Em Viena existe trem subterrâneo que passa por baixo do Rio Danúbio. Outro que passa por cima do Rio e o trem de superfície, e notei que os trens correm dia e noite, sábados e domingos, mesmo vazios. Só que não têm ar condicionado como aqui. É um abafamento, no verão! Mas o Metrô é a condução mais barata para operários e estudantes. E os jovens entram com suas bicicletas nos vagões, e temos que esperar sairem primeiro, para depois sairmos também. Há, ao longo das praças e avenidas, ciclovias bem pavimentadas, contornadas por canteiros e bancos para descanso dos passantes. Os bondes param em todos os pontos, mesmo se não fizer sinal. Acho até que nem se usa isso lá. Os motorneiros (como eram chamados aqui os que dirigiam bondes) esperam a gente saltar com calma, principalmente os idosos. Na rua, muitos choferes param para nos deixar atravessá-la. Pelo menos comigo aconteceu isso, em 1992! Atualmente, não sei dizer o que acontece por lá, a não ser uma carta do Ernst, informando anos depois, que os nazistas puseram bombas no carro, onde viajavam quatro ciganos, embora a polícia dissesse que foram os próprios ciganos que fizeram isso. Não dá pra acreditar mesmo! E sabemos que os ciganos sempre foram perseguidos não só na Áustria, como também em outros países da Europa!

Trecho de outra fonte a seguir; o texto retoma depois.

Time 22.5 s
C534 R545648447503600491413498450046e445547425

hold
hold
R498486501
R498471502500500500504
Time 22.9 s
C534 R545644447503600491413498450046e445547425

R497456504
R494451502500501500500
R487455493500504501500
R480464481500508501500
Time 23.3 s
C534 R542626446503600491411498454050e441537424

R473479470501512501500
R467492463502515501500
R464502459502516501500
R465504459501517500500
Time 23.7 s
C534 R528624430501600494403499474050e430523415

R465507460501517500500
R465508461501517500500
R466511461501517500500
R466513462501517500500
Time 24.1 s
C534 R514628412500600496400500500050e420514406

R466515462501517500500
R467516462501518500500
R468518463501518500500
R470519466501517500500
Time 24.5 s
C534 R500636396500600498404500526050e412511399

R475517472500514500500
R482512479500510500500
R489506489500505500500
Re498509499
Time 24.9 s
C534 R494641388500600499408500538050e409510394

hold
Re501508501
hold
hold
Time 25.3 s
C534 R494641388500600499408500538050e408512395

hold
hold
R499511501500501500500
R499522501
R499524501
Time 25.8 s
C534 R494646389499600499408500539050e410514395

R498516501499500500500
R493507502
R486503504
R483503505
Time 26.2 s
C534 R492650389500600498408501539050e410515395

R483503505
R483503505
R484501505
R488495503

Para terminar direi que viajei de volta para Paris, onde, ao chegar, perdi o avião que me traria de volta ao Brasil. Arranjaram-me um hotel próximo ao Aeroporto Charles De Gaulle, onde só à noitinha do dia seguinte consegui pegar avião da Air France para S. Paulo e depois para o Rio de Janeiro, tendo que procurar por minha bagagem que chegou antes. Finalmente, meu cunhado chegou de carro, para me apanhar no Aeroporto, de onde, graças a Deus, retornei ao meu lar!